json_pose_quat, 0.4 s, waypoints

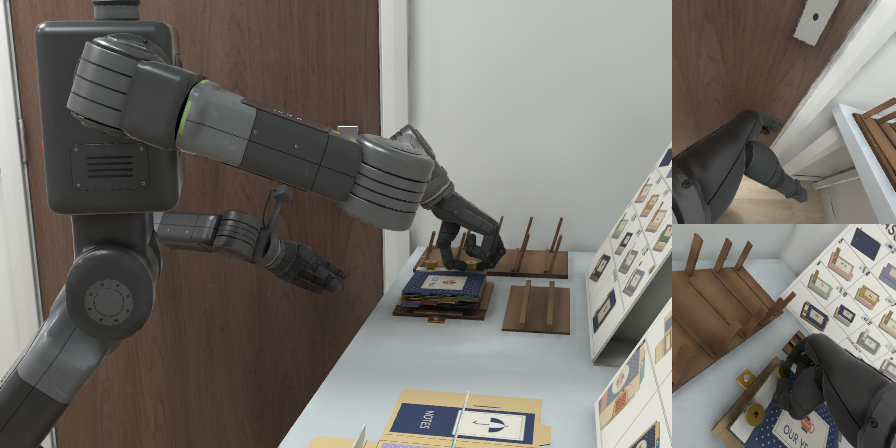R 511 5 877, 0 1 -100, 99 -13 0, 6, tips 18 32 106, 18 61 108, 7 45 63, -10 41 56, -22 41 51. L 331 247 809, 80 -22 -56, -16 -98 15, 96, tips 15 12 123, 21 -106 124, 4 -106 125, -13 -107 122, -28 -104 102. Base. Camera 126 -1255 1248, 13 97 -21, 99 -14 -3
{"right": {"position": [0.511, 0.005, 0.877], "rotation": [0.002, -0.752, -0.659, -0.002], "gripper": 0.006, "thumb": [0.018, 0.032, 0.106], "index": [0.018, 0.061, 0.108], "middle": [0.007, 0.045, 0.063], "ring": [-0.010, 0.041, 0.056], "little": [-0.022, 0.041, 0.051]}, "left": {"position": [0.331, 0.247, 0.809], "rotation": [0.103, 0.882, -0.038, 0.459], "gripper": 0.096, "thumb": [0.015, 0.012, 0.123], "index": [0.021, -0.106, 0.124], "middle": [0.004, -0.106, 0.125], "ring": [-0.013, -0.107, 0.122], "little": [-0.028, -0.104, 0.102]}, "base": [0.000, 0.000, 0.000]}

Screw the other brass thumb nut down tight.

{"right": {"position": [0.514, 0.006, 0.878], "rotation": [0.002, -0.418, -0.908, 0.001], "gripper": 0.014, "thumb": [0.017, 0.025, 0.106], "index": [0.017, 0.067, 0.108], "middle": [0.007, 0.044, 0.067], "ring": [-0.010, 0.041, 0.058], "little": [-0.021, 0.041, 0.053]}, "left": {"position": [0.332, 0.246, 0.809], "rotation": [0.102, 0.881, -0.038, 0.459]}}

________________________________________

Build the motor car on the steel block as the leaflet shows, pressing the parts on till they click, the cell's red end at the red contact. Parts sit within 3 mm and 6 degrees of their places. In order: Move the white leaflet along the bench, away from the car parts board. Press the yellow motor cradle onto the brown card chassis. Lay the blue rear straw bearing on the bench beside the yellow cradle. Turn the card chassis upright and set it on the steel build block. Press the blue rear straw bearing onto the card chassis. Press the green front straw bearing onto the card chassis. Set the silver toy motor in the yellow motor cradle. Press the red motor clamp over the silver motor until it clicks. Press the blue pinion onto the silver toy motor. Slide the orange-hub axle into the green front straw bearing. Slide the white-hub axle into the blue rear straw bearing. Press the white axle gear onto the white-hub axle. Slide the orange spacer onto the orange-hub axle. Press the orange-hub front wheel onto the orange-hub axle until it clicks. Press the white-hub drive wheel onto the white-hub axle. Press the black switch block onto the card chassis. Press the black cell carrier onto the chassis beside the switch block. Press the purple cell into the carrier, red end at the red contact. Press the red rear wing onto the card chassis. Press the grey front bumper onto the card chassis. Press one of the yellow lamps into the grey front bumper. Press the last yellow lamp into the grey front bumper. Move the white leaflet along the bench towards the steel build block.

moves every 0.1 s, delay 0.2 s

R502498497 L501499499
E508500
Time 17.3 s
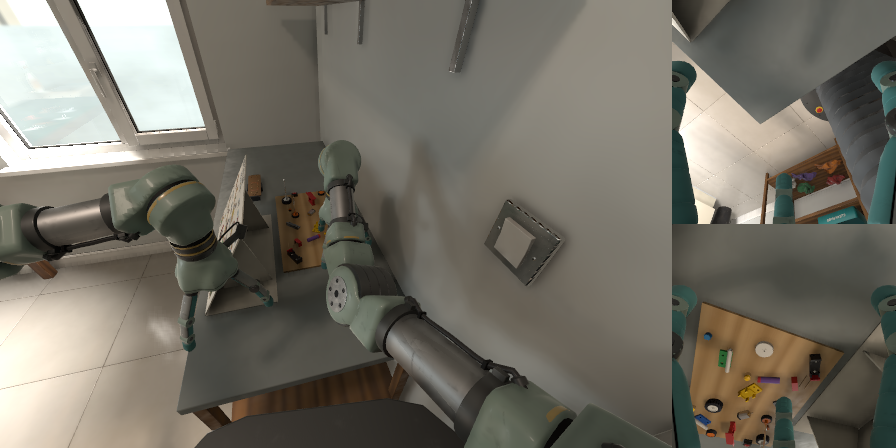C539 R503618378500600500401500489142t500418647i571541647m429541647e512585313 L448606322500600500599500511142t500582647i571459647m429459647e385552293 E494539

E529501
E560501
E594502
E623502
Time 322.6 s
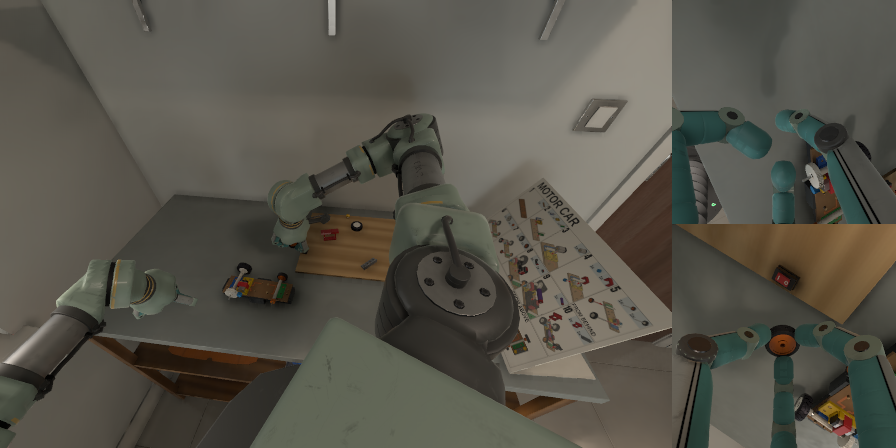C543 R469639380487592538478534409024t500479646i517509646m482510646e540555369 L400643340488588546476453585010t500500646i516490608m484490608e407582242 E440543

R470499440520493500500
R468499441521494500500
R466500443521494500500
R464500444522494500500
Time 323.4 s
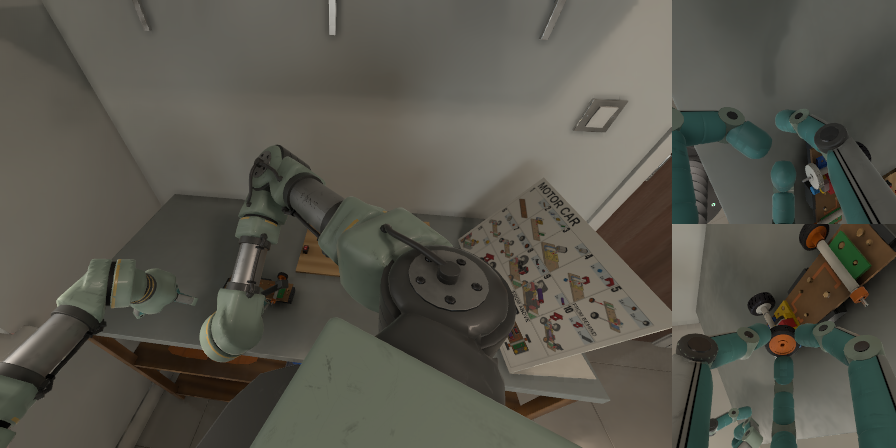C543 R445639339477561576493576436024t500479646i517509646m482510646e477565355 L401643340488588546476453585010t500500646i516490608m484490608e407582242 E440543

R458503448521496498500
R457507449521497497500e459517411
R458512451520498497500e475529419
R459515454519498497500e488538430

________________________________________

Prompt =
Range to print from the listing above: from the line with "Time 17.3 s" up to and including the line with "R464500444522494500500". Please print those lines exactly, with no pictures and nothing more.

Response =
Time 17.3 s
C539 R503618378500600500401500489142t500418647i571541647m429541647e512585313 L448606322500600500599500511142t500582647i571459647m429459647e385552293 E494539

E529501
E560501
E594502
E623502
Time 322.6 s
C543 R469639380487592538478534409024t500479646i517509646m482510646e540555369 L400643340488588546476453585010t500500646i516490608m484490608e407582242 E440543

R470499440520493500500
R468499441521494500500
R466500443521494500500
R464500444522494500500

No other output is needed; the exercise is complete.